Agaricus benesii is an agaric mushroom of the genus Agaricus known in English as the 	mull mushroom. This mushroom can be distinguished by a white cap that bruises pinkish-red when injured, a scaly lower stipe, and a conifer habitat. Similar to Agaricus californicus and A. xanthodermus, the cap discolors brown in age. A distinguishing feature of A. californicus and A. xanthodermus, however, is a thickened annulus at the margin, a phenolic odor, and a yellowing bruise, instead of red. In the case of Agaricus xanthodermus, it occurs quickly, though faintly to not at all in the case of A. californicus. Another similar species, Agaricus bernardii, also stains red and has white flesh, but differentiates on its larger bulk, a sheathing veil, briny odor, and different habitat, namely grass.

==Description==
The cap is 4–8 cm broad; it has a convex shape which, in age, becomes flat. The flesh is white, moderately thick, and firm. The odor is pungent, even though the mushroom has a mild taste.

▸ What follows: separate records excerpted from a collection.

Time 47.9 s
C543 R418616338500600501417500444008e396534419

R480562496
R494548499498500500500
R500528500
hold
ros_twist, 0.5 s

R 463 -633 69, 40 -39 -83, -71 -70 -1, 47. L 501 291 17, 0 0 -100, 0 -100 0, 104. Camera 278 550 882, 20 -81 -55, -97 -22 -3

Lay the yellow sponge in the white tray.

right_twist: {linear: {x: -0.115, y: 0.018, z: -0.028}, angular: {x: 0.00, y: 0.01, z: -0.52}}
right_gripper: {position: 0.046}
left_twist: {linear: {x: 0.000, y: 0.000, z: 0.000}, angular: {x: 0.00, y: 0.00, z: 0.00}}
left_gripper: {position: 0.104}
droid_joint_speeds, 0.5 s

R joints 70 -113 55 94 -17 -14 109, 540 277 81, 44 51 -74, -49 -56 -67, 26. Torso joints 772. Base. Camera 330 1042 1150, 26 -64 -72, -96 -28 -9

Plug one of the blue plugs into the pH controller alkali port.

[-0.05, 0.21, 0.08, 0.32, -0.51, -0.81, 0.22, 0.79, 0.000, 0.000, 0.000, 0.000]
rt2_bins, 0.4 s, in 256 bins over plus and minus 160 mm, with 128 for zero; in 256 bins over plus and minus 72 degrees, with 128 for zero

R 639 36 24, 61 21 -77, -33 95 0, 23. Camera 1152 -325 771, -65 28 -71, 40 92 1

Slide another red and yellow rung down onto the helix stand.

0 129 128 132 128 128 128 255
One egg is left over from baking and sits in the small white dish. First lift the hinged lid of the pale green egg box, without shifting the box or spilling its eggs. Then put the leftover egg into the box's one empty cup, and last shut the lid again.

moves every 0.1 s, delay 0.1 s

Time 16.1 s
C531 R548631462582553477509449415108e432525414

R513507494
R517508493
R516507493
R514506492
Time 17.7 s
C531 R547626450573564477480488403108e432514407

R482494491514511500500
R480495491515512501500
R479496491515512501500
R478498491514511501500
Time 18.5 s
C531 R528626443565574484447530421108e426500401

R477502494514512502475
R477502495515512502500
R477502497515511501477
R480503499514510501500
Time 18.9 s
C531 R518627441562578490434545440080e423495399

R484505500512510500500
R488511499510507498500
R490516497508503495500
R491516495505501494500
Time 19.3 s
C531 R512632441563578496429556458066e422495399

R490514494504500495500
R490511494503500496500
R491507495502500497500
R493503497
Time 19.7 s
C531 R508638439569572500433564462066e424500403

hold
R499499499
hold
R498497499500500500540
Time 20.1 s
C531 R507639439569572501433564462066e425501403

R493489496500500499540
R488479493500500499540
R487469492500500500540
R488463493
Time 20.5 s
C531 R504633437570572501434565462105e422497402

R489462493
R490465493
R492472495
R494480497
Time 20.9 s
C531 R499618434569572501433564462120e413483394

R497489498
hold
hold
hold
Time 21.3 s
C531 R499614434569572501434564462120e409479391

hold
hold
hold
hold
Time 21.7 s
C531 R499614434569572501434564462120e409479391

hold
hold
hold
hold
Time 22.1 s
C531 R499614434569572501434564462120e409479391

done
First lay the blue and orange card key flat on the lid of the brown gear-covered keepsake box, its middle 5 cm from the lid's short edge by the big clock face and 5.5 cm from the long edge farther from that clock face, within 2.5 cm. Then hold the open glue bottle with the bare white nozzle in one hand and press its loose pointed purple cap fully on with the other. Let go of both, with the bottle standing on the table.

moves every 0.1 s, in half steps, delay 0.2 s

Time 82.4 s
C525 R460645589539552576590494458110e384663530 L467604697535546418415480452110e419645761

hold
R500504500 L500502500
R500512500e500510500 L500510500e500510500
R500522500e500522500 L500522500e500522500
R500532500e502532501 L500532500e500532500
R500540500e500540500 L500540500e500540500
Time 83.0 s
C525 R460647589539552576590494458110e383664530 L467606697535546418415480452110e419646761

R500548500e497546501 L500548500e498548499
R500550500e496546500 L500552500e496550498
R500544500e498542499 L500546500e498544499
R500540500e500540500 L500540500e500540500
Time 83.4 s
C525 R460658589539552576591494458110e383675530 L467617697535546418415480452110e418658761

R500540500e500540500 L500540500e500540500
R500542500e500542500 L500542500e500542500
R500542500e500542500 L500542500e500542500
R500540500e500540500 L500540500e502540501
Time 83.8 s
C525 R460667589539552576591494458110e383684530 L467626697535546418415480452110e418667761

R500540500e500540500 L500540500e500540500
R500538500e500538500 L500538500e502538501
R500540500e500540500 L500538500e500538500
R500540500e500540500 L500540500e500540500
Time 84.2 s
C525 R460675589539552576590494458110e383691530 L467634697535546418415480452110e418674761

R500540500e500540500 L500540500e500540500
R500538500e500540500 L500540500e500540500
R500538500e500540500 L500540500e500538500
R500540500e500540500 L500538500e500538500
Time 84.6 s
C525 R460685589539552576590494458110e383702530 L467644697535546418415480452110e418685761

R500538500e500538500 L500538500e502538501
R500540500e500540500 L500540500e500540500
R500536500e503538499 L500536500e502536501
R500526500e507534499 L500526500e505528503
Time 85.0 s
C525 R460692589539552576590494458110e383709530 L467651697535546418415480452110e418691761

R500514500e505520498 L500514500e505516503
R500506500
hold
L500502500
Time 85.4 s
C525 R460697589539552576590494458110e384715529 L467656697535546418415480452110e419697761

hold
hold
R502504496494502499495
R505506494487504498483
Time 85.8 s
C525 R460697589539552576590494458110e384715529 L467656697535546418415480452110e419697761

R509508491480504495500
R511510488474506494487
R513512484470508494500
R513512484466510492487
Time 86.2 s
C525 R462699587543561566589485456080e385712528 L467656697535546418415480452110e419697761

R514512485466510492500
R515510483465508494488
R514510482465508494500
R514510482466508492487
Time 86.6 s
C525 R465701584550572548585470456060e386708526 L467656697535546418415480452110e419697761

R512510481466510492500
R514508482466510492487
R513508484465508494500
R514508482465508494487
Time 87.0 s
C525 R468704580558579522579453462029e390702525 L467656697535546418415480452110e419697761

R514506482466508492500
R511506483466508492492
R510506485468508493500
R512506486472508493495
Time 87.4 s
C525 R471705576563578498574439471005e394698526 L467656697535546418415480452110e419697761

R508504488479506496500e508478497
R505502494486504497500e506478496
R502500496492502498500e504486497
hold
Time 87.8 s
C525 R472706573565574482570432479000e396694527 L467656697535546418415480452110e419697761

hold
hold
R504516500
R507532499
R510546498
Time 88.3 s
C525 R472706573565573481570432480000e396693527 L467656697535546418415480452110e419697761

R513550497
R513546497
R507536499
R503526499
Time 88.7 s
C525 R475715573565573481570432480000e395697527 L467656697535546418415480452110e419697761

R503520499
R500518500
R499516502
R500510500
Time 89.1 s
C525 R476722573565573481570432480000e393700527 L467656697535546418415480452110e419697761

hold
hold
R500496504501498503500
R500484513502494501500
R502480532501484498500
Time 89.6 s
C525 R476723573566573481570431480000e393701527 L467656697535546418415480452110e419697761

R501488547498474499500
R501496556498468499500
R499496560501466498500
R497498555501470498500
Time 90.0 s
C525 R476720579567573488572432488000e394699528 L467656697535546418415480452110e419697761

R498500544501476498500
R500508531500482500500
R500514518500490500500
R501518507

When injured, it turns a pinkish-red. The surface is white, dry, and innately fibrillose. At the margin, it is finely scaled, though it discolors into a brownish shade in age.

The stem is 5–11 cm tall and 1–2 cm thick. The stem extends to the enlarged base. At maturity, the stem is stuffed. The surface is white, and turns smooth at the apex, while it is finely scaled below. The partial veil is white, membranous, and two layered. The upper surface is striate, while the lower surface is composed of scaly patches, forming a small, superior annulus. The flesh is white, though it stains red quickly when injured.

The gills are initially unattached to the stem, packed close together, and are pinkish-brown; in age they become blackish-brown.
Spores are 5–6 by 3–4 μm, smooth, and elliptical. The spore print is a blackish-brown color.

==Habitat==
Found under Monterey Cypress and pines, Agaricus benesii are often in small groups or by themselves. In addition, they fruit from mid to late winter.